Cooking: How Jack O’Connell Went From ‘Skins’ Star to Angelina Jolie Muse

Larry Busacca/Getty Images

There’s a fair chance that by Christmastime this year, Jack O’Connell will be too famous to be sitting in the same room as me. In the years since his punch-drunk turn on the druggy teen drama Skins, which made him a star in his native U.K., O’Connell, 23, has picked his way to a kind of Young Hollywood precipice. What that looks like is a busy hodgepodge. He stars in British indies like Starred Up, the lean prison flick that premiered at this week’s Tribeca Film Festival in which he takes over nearly every scene. He cameos in Hollywood blockbusters, like the 300 sequel, for which he just turned in a supporting popped-top role. And O’Connell’s name gets bandied about: According to the trades, the casting short lists for the Star Wars: Episode VII and The Fantastic Four featured him. 

On December 25, prime Oscar season, Unbroken — a throwback, gauzy, $65 million true-will-of-the-American-spirit-type aspiring-four-quadrant-blockbuster — hits theaters. It’s directed by Angelina Jolie, it’s written by the Coen brothers, and it stars our lad Jack.
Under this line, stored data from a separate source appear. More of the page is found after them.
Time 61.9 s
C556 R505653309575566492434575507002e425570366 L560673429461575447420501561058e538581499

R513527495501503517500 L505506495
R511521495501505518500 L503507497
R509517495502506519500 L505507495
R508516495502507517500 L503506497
And it could well instantaneously shove him to the very front of that Young Hollywood pack.

“People are saying some pretty mad things to me in terms of what they foresee,” O’Connell says, in his impossibly perfect laggard-tongued Derbyshire accent. “Those who have experienced it, or know enough to advise me on it. It is the quiet before the storm, I guess.” We’re on the 17th floor of a mid-level Manhattan chain hotel. The hallway outside, already claustrophobically narrow, is littered with camera cables and confused reporters and sleep-deprived movie publicists sprawled on the floor and jitteringly thumbing Samsung Galaxy S5s into obliteration. And O’Connell, in a small and empty corner room, is alone, something that may prove more problematic in the coming months. “I’m outdoors more than ever, just trying to cram it in,” he admits. “Being day to day, being able to disappear amongst people.”
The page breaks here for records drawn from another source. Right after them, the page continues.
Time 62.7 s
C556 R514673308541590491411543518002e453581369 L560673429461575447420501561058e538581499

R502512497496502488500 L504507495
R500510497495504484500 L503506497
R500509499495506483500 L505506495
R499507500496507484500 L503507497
And then, he waves it — it being the theoretically looming specter of global mega-fame — off. “I’ll have my disguises, I’ll get from A to B. But it’s not particularly daunting because I don’t wanna entertain that. I’m not really that fooked by it, man. To me, that looks after itself, provided the work’s all correct.” All in all, it’s a more self-serious young man that I meet than the one I was expecting. But then, I was expecting Skins’ James Cook.

Skins was a strange, thoroughly British entity: a teen show, largely scripted by teens, that was as cuttingly explicit about sex, drugs, and sadness as anything else you might see on TV. And with all respect for its well-pedigreed alumni _ which includes Dev Patel and Nicholas Hoult, Jennifer Lawrence’s boyfriend — no one ever quite matched the luminescent, leering mania of O’Connell’s Cook. As a preposterously ramped up “bad boy,” Cook was almost like a baby Tyler Durden: He talked like you wanted to talk, he dressed like you wanted to dress, and he, um, made love like you wanted to make love.
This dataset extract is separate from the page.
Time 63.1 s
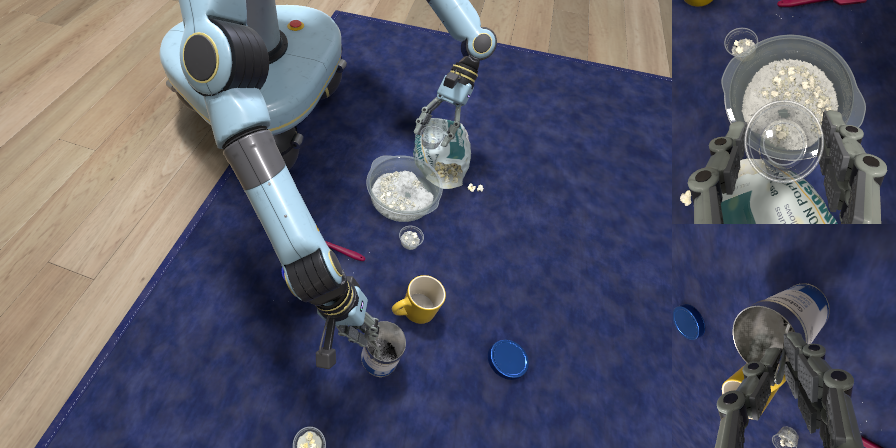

Over the course of the show, with gloriously reckless abandon and a perma-crooked cackle, he’d drink, fight, steal, cheat, snort, and sleep with pretty much anyone that would have him. Or, as the Parents Television Council’s very helpful synopsis put it: “Typical content has included Cook receiving a vicious beating at a party; Cook finding his nemesis White strapped to an S&M rack in a brothel, where Cook sends electricity through the man’s nipples and punches him until he is bruised and bleeding; and the entire group getting high on liquor and hallucinogenic mushrooms.” This being Skins, of course, all that nutso debauchery was layered on a crisp bed of fresh greens self-hatred, heartbreak, and despair.

“He’s probably the most similar character to myself that I had the good fortune of portraying,” O’Connell says of his beloved Cook. And so laying him down — which the show did first in 2010, before bringing him back for a last, dark one-off flourish this year — was an important part of the maturation process. “It was great to introduce my life experience via Cook, but there has to be a cutoff at some point. Now I got a good job and a steady career, man. I have a good reason for not wanting to be a little shit anymore. And it’s not like Cook ended up too well — selling drugs in Manchester and murdering dudes.”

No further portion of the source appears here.